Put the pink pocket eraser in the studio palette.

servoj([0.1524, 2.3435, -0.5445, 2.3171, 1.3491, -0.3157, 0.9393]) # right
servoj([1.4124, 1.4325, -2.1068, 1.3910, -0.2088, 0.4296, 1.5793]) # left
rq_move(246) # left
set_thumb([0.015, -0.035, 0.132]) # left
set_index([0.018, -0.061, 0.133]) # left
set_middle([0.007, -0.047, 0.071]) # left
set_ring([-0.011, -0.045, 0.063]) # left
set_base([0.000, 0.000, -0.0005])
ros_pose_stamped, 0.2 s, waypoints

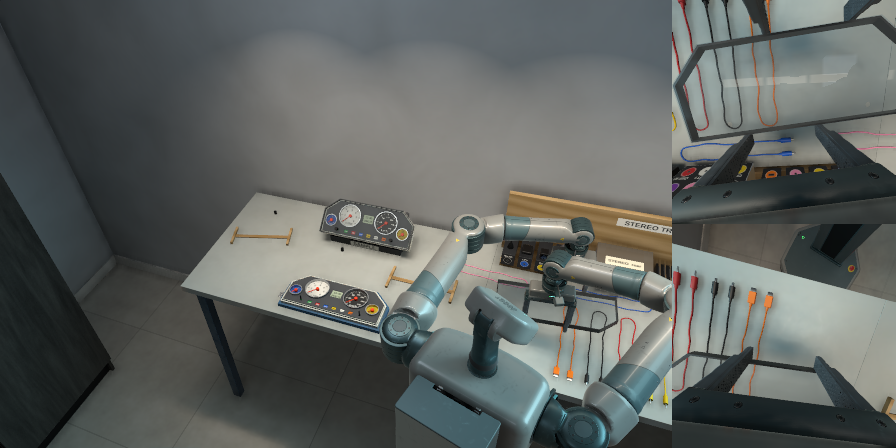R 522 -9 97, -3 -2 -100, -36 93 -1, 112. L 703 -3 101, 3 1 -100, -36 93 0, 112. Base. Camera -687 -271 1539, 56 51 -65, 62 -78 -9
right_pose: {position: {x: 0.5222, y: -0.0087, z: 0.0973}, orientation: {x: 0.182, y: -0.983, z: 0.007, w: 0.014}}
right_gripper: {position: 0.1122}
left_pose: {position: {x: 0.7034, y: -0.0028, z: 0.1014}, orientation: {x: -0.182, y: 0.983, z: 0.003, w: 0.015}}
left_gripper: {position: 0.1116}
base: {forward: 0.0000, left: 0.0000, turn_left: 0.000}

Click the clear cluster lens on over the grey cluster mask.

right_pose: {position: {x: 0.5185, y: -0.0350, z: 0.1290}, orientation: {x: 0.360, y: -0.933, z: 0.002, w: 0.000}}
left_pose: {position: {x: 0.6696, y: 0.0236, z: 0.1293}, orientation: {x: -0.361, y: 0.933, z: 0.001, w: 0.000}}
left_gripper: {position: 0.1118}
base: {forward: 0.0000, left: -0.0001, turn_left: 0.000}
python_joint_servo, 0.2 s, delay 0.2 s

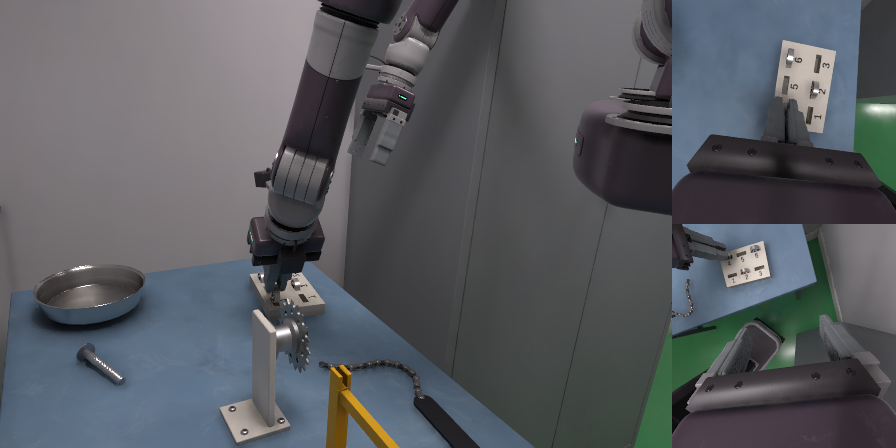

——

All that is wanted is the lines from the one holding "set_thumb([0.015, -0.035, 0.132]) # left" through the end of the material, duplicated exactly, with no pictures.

set_thumb([0.015, -0.035, 0.132]) # left
set_index([0.018, -0.061, 0.133]) # left
set_middle([0.007, -0.047, 0.071]) # left
set_ring([-0.011, -0.045, 0.063]) # left
set_base([0.000, 0.000, -0.0005])
ros_pose_stamped, 0.2 s, waypoints

R 522 -9 97, -3 -2 -100, -36 93 -1, 112. L 703 -3 101, 3 1 -100, -36 93 0, 112. Base. Camera -687 -271 1539, 56 51 -65, 62 -78 -9
right_pose: {position: {x: 0.5222, y: -0.0087, z: 0.0973}, orientation: {x: 0.182, y: -0.983, z: 0.007, w: 0.014}}
right_gripper: {position: 0.1122}
left_pose: {position: {x: 0.7034, y: -0.0028, z: 0.1014}, orientation: {x: -0.182, y: 0.983, z: 0.003, w: 0.015}}
left_gripper: {position: 0.1116}
base: {forward: 0.0000, left: 0.0000, turn_left: 0.000}

Click the clear cluster lens on over the grey cluster mask.

right_pose: {position: {x: 0.5185, y: -0.0350, z: 0.1290}, orientation: {x: 0.360, y: -0.933, z: 0.002, w: 0.000}}
left_pose: {position: {x: 0.6696, y: 0.0236, z: 0.1293}, orientation: {x: -0.361, y: 0.933, z: 0.001, w: 0.000}}
left_gripper: {position: 0.1118}
base: {forward: 0.0000, left: -0.0001, turn_left: 0.000}
python_joint_servo, 0.2 s, delay 0.2 s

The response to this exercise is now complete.